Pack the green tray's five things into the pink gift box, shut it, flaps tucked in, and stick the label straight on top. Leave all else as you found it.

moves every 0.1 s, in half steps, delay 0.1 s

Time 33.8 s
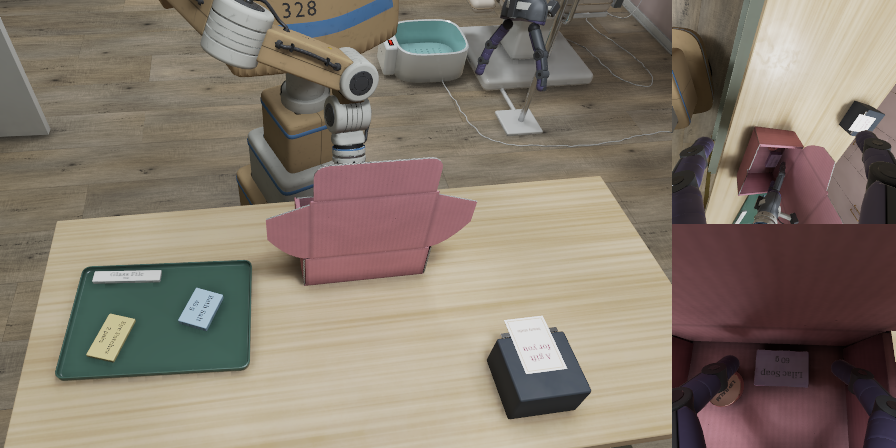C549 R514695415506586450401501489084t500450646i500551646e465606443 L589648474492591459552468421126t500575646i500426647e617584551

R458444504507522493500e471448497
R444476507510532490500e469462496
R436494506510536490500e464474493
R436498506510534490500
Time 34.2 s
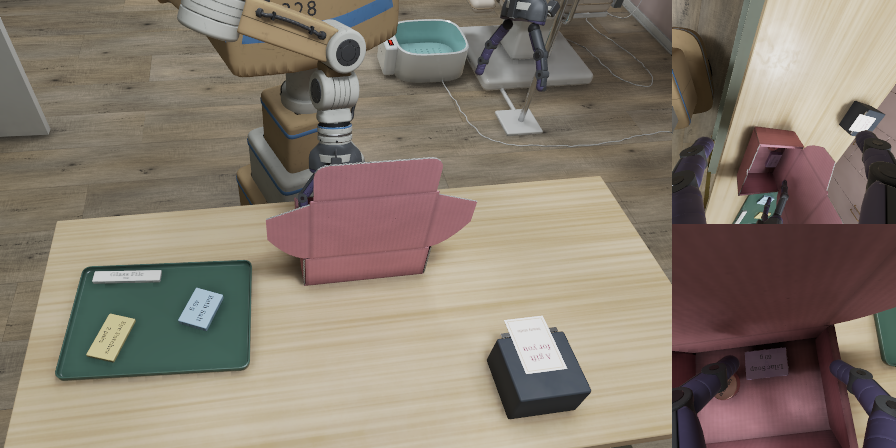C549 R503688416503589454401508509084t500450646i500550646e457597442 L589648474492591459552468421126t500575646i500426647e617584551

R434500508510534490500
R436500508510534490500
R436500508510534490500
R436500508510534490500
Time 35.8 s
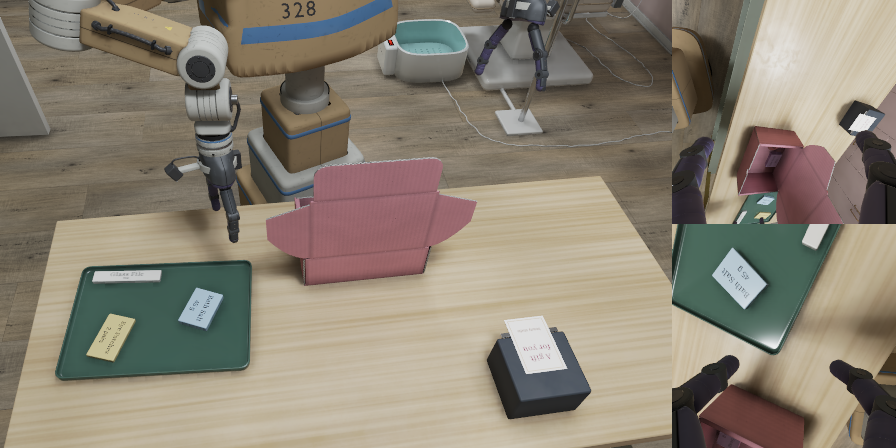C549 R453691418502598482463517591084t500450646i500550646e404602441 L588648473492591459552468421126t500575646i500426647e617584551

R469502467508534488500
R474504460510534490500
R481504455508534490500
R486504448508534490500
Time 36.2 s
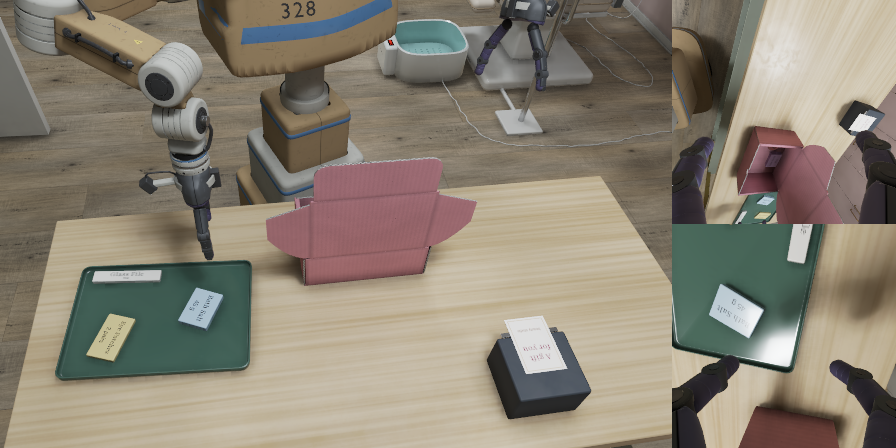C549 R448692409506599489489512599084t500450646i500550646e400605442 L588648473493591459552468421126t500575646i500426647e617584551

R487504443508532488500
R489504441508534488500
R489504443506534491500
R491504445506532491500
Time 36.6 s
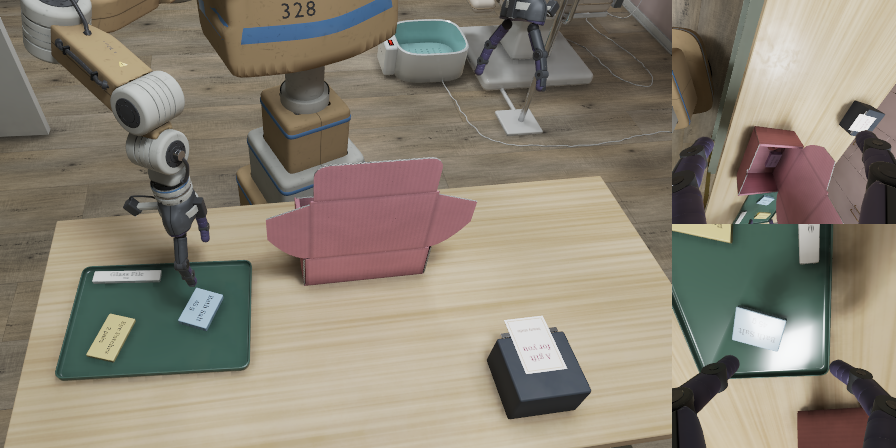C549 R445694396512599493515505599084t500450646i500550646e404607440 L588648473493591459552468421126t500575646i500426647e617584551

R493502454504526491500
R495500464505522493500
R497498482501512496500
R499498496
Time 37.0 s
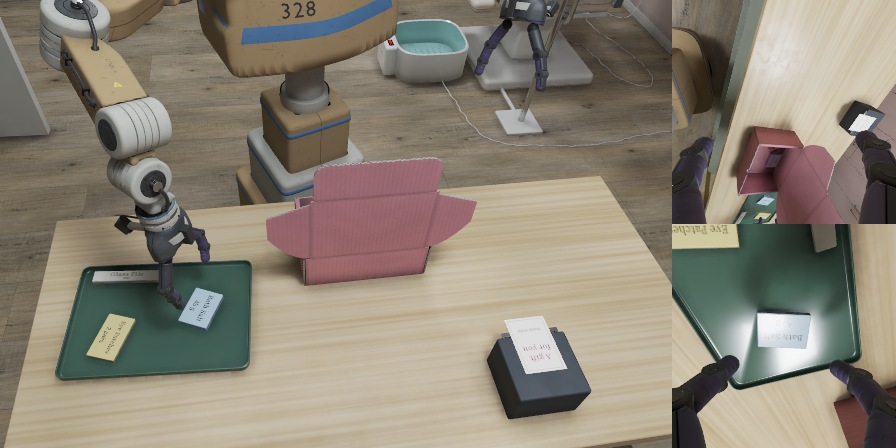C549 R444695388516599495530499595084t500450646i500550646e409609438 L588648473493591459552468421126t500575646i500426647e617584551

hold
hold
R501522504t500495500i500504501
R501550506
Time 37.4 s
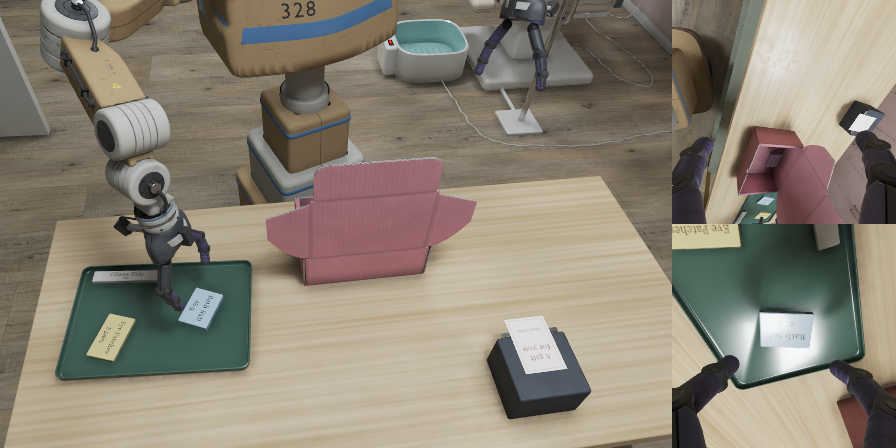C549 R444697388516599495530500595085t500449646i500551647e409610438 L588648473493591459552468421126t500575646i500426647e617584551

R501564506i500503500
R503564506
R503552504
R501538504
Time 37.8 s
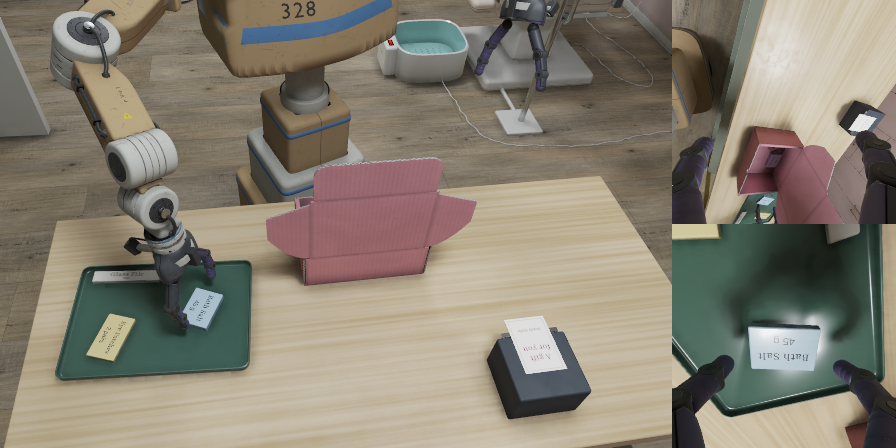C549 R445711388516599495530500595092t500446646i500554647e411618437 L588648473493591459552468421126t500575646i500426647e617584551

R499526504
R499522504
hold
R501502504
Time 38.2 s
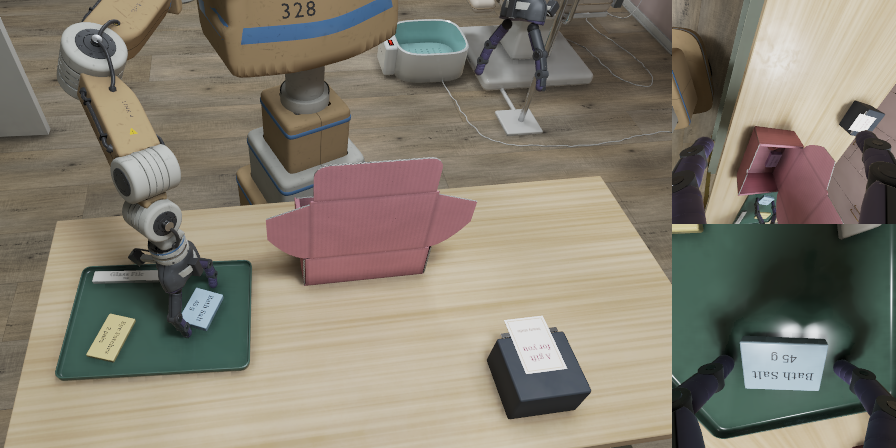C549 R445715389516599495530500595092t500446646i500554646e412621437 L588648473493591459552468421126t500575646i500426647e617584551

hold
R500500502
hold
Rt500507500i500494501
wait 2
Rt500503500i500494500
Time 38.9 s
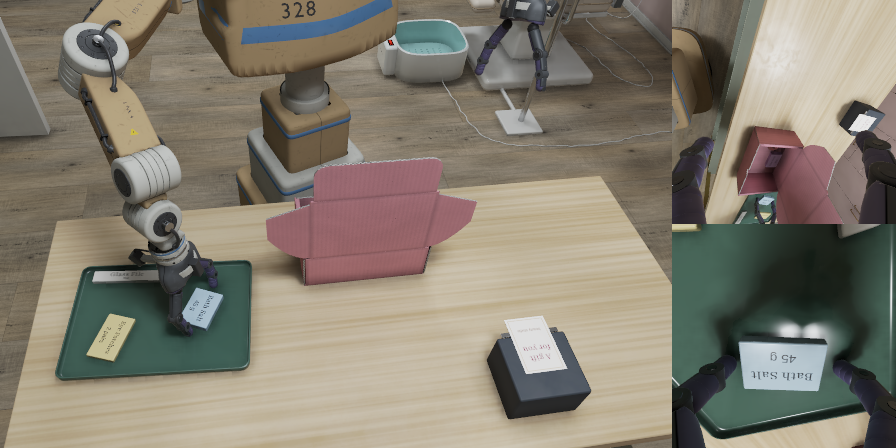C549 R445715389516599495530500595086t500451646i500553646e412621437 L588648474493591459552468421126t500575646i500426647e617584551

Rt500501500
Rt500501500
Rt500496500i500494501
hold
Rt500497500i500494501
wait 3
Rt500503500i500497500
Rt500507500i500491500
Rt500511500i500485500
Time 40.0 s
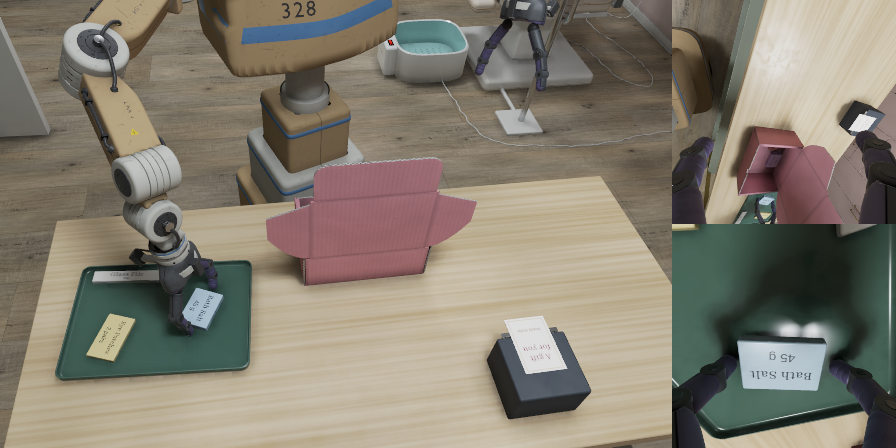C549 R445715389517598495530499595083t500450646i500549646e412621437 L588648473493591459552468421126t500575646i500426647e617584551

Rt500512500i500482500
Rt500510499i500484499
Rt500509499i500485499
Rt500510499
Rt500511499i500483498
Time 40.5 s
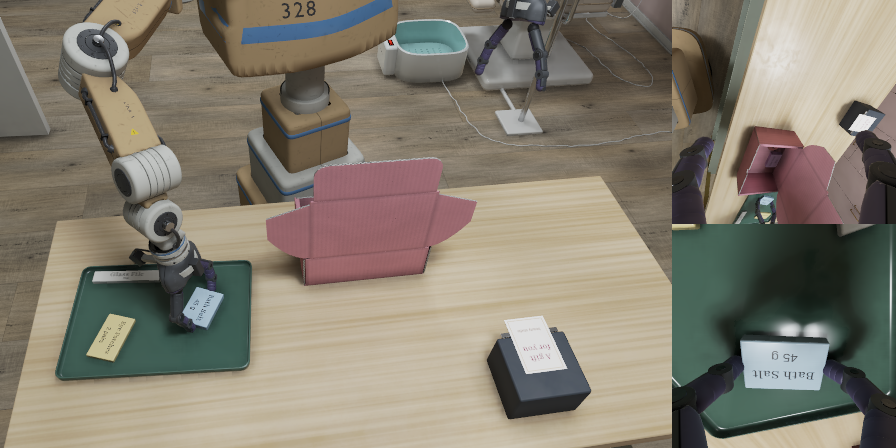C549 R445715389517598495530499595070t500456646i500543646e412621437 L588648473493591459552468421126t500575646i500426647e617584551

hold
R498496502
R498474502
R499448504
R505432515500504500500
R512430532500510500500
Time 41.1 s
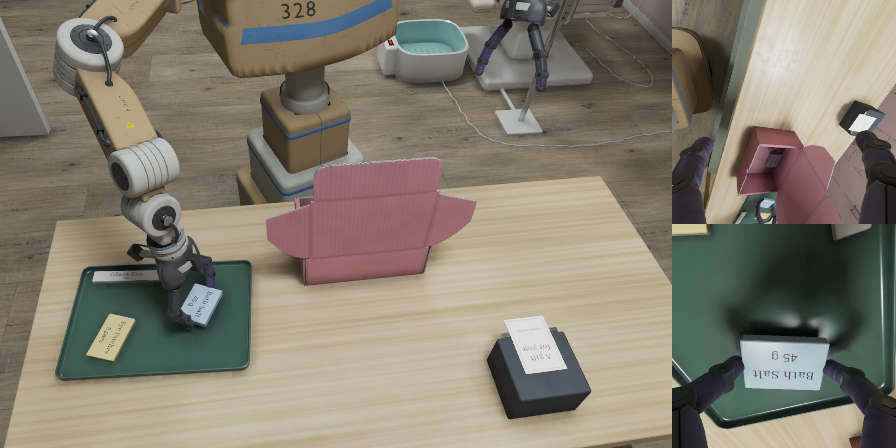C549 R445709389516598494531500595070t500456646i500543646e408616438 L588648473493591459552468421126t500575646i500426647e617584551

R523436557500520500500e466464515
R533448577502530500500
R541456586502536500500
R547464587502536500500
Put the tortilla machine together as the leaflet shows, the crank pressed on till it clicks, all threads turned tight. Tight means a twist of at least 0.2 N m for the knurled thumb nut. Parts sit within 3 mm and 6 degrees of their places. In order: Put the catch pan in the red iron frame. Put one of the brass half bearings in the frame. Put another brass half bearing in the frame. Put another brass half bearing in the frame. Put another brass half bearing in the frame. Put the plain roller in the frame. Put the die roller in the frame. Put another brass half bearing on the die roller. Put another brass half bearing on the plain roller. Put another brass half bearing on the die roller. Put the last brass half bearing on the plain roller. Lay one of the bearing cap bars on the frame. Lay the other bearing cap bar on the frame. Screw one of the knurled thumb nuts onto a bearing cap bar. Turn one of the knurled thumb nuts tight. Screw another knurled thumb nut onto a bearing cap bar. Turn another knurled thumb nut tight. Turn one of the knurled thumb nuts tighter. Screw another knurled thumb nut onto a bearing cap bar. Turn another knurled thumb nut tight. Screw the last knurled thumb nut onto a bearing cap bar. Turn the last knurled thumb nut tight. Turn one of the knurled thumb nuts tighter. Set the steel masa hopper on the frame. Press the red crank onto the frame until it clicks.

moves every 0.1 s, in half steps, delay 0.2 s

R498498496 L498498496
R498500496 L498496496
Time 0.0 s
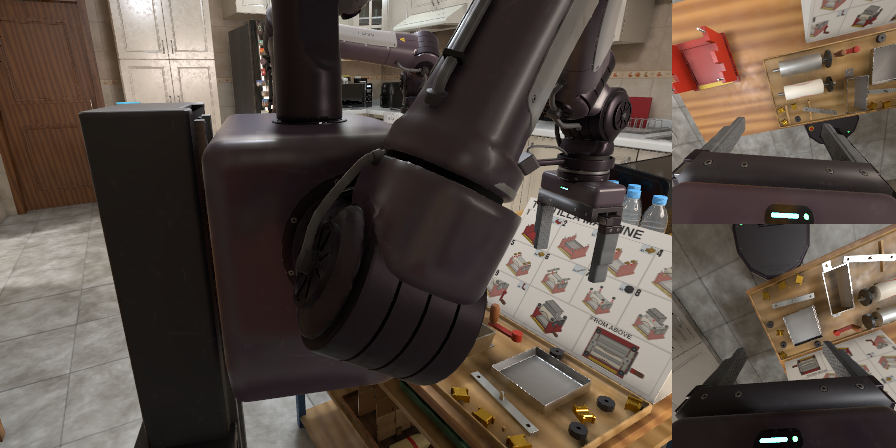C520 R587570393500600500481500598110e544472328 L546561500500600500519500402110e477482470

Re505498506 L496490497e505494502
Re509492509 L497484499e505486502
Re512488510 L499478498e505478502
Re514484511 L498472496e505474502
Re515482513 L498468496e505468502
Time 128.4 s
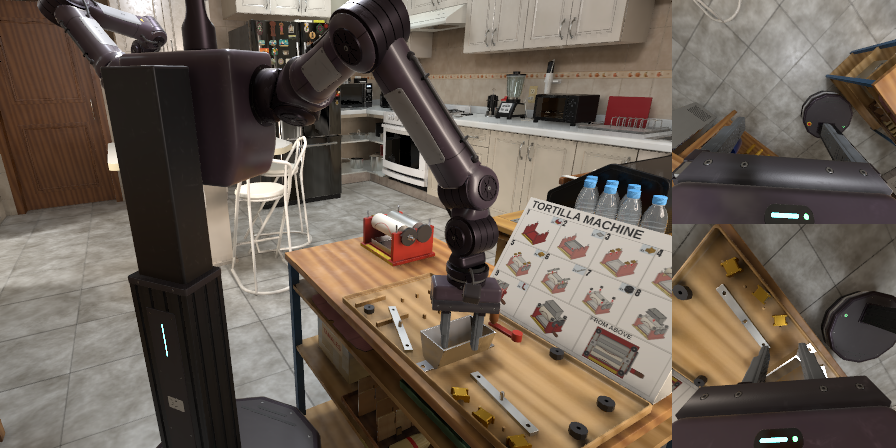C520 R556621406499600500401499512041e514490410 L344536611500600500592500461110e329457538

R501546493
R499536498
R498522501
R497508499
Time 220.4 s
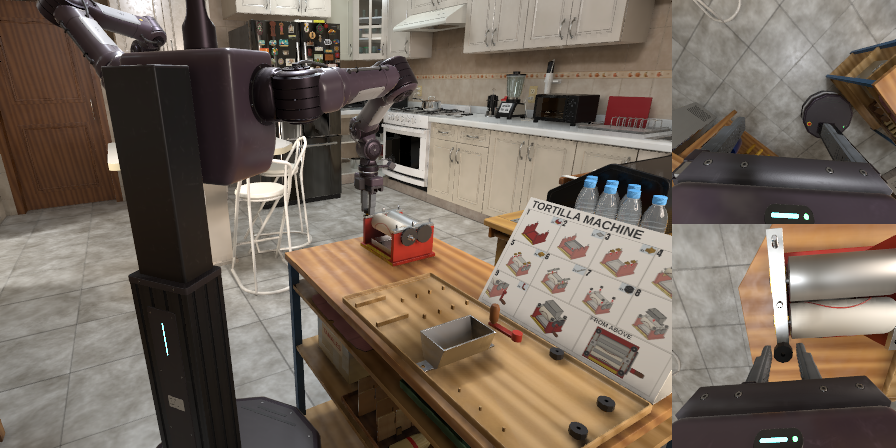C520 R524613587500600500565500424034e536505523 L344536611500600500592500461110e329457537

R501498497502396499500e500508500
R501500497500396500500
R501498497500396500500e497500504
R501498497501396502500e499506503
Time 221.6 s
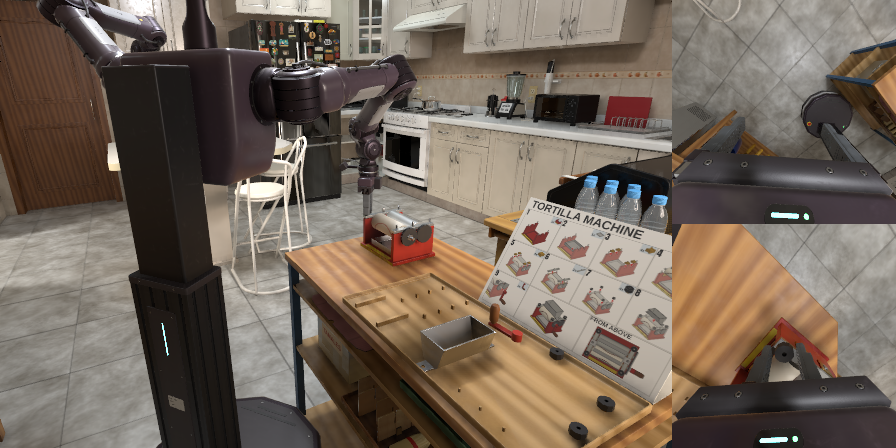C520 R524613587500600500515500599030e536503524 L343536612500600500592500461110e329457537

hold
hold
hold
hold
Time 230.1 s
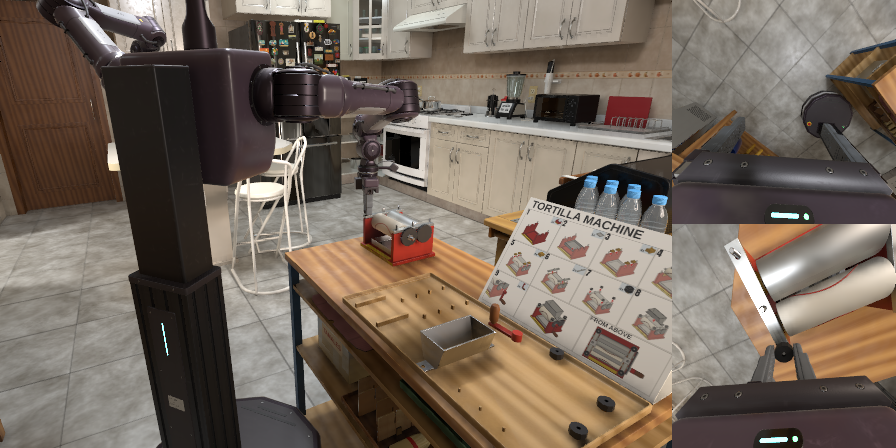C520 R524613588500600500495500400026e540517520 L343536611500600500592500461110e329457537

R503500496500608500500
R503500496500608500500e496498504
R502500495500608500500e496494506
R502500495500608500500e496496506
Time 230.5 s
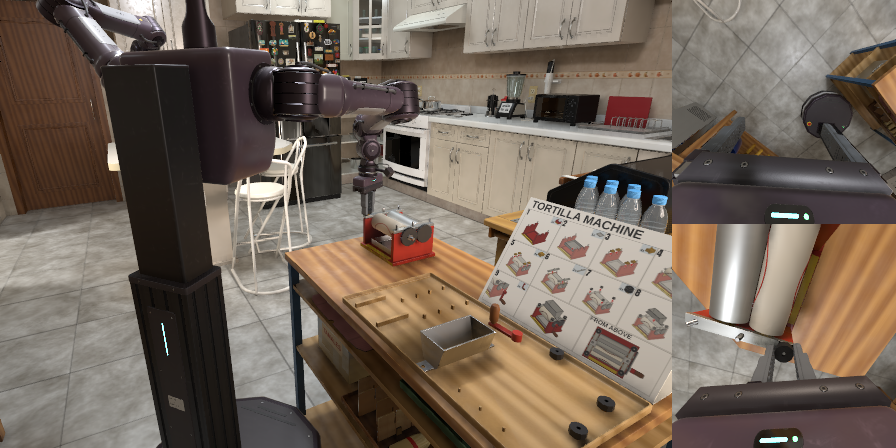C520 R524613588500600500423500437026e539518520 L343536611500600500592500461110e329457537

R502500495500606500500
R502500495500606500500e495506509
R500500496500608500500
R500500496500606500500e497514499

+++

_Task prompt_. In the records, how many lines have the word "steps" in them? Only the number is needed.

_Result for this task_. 2